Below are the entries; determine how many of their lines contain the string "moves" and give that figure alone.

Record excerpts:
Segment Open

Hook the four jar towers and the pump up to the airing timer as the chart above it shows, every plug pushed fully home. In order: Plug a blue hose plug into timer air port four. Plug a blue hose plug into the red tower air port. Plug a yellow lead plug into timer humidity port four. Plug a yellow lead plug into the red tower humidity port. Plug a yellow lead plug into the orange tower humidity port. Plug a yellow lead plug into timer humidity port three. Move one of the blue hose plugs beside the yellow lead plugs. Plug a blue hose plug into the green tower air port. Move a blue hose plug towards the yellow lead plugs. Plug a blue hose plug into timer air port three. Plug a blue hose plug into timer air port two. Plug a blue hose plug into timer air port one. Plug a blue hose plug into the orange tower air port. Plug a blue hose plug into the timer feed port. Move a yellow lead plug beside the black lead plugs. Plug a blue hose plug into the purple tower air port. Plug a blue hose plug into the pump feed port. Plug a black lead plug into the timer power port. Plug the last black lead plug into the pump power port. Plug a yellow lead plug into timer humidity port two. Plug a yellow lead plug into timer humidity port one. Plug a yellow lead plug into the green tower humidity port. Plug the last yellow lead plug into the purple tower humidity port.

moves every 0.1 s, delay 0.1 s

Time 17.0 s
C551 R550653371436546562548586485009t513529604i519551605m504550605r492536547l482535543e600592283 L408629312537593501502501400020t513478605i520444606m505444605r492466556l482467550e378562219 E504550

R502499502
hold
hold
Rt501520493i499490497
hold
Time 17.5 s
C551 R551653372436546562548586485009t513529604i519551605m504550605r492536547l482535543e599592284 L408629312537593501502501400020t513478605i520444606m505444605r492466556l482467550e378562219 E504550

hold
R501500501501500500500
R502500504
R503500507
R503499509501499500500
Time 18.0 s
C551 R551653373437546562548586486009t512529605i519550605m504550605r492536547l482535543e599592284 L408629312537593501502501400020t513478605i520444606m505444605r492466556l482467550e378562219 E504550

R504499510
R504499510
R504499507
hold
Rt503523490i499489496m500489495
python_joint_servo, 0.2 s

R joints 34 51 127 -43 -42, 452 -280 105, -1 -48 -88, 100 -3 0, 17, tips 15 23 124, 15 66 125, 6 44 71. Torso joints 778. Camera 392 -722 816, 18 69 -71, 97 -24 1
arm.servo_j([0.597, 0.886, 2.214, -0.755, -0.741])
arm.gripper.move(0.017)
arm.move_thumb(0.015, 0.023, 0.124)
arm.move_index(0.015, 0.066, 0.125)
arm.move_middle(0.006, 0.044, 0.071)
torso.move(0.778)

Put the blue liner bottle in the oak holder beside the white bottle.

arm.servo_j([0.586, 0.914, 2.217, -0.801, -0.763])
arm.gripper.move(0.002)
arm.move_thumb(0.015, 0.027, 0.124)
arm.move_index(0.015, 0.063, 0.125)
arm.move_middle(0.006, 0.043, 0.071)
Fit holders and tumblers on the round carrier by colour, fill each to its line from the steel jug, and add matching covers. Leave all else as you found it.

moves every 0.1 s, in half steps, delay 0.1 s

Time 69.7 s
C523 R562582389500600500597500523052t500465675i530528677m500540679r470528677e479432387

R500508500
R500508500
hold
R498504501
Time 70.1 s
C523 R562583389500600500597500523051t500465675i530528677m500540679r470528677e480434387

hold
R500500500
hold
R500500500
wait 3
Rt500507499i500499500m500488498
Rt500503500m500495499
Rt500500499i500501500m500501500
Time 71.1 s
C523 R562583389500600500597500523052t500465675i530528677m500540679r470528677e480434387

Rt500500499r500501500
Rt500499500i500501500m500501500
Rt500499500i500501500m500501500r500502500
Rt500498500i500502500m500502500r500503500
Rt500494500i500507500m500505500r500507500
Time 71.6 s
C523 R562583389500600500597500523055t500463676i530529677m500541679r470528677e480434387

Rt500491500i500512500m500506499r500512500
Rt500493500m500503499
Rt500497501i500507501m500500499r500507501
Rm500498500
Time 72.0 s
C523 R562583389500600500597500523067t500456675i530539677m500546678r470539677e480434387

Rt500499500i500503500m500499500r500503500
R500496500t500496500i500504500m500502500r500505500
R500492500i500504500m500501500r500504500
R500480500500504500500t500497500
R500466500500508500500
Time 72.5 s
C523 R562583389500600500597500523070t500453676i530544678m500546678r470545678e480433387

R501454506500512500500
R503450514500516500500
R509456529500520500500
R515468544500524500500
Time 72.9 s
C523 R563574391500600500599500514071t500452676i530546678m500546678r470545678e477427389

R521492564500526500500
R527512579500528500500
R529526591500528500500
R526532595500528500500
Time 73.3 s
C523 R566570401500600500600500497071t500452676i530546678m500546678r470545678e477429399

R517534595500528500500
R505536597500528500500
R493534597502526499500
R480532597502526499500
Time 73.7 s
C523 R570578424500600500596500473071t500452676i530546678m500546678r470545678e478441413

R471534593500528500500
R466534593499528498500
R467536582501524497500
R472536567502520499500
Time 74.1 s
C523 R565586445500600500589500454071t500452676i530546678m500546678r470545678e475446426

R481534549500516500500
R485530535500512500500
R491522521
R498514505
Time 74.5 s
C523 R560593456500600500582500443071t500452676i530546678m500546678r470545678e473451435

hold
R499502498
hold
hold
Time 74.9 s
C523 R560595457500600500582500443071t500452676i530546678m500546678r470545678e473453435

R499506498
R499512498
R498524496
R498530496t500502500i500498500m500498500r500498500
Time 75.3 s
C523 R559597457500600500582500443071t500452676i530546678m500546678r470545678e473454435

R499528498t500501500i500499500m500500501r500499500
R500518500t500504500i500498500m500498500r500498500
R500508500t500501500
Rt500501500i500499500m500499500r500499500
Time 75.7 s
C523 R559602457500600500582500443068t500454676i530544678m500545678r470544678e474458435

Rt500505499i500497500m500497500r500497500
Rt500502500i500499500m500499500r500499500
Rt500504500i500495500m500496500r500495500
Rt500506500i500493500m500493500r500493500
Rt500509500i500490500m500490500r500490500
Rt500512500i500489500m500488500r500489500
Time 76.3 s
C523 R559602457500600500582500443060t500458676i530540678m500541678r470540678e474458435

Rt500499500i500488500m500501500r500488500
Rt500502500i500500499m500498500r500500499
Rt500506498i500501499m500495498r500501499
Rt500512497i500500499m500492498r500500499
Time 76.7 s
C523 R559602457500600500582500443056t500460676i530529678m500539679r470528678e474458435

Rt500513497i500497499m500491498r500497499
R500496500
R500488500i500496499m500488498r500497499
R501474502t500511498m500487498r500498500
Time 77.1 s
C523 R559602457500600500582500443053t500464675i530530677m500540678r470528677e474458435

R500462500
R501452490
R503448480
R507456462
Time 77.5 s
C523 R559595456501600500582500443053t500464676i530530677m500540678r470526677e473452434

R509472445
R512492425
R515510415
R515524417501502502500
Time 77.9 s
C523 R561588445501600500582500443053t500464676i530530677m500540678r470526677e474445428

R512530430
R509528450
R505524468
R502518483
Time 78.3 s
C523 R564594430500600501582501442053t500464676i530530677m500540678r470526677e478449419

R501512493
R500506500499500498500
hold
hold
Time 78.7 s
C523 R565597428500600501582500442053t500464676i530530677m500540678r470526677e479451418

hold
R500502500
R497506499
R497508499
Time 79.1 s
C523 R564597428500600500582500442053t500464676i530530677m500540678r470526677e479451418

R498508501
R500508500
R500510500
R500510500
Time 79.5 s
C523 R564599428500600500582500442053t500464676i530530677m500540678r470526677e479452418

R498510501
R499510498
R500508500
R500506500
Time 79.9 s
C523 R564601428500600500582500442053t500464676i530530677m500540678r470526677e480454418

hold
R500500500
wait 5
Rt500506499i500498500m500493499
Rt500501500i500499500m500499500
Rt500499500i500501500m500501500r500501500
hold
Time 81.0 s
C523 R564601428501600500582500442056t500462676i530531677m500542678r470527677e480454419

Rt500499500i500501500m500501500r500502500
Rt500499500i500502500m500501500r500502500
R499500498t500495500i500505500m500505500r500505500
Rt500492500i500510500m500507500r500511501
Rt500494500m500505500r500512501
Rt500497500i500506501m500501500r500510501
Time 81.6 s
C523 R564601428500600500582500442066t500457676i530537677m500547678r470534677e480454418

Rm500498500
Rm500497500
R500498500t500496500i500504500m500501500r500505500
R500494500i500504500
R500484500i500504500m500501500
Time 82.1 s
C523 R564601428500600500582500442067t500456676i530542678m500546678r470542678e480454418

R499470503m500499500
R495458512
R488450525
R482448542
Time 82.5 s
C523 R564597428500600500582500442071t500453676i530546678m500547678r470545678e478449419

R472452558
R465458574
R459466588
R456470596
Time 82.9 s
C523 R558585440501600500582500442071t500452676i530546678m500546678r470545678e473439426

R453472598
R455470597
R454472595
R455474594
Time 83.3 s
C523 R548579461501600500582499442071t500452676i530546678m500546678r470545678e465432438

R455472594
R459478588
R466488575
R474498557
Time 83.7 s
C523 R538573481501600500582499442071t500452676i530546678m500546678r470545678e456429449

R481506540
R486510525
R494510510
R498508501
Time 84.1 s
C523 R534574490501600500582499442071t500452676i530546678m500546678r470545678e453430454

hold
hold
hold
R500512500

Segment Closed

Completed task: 2